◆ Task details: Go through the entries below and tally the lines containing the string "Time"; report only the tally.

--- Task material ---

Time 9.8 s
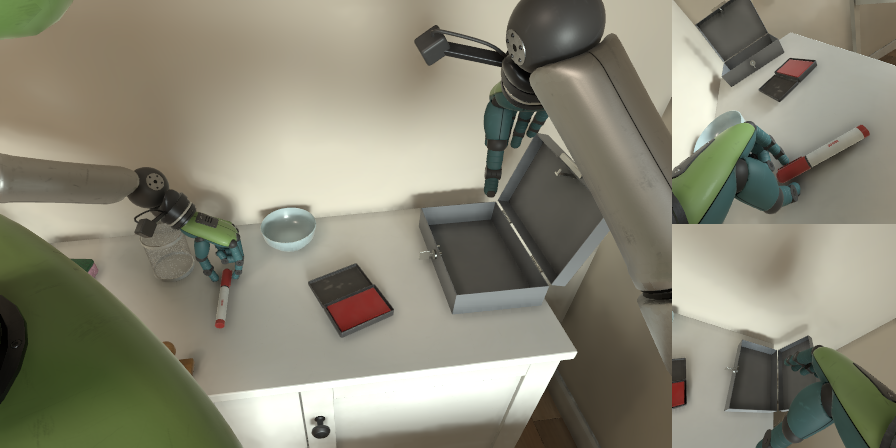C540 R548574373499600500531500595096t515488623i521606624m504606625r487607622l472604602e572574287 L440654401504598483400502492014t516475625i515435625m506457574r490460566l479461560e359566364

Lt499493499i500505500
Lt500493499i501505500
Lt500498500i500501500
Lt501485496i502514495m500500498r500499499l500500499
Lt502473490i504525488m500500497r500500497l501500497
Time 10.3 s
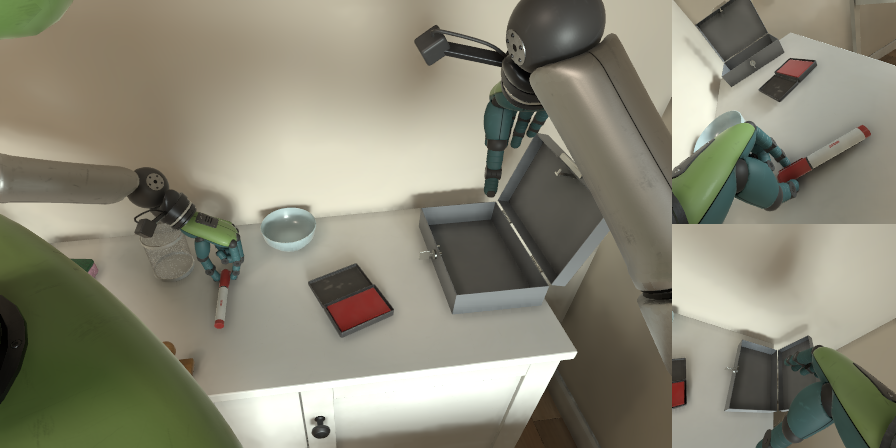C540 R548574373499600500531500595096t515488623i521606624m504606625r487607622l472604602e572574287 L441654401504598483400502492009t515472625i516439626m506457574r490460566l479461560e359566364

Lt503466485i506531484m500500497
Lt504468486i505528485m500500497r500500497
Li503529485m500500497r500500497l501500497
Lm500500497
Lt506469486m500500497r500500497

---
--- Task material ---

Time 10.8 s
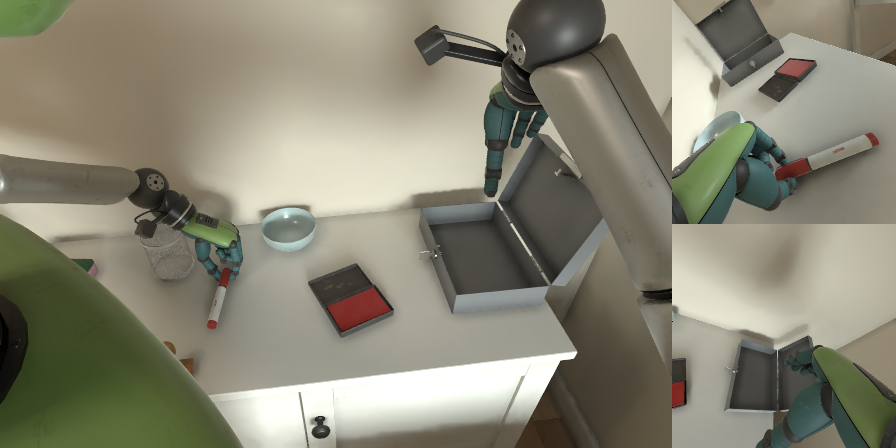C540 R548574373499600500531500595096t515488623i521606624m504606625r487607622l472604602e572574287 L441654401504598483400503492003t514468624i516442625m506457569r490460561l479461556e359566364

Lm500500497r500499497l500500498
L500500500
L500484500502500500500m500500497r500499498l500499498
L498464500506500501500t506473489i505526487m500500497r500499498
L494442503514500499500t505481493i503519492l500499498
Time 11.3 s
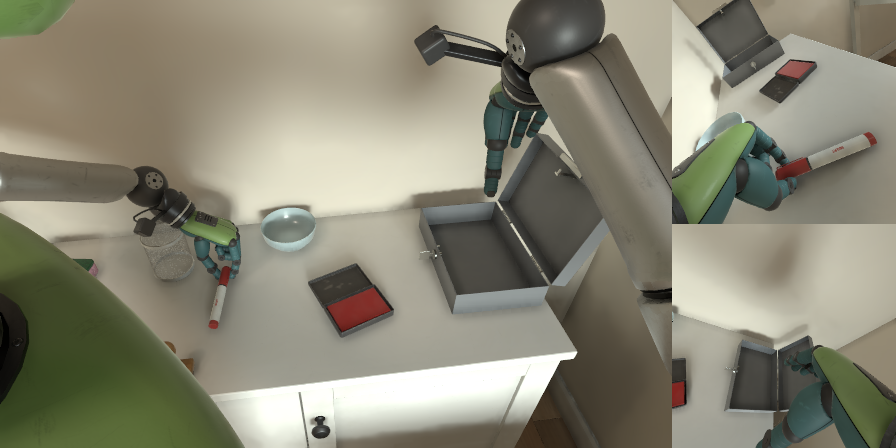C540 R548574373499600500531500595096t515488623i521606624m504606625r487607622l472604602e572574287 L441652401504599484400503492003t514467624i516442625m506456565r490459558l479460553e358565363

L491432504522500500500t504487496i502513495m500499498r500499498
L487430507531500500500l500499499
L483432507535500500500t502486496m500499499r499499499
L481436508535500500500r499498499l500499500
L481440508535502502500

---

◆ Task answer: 4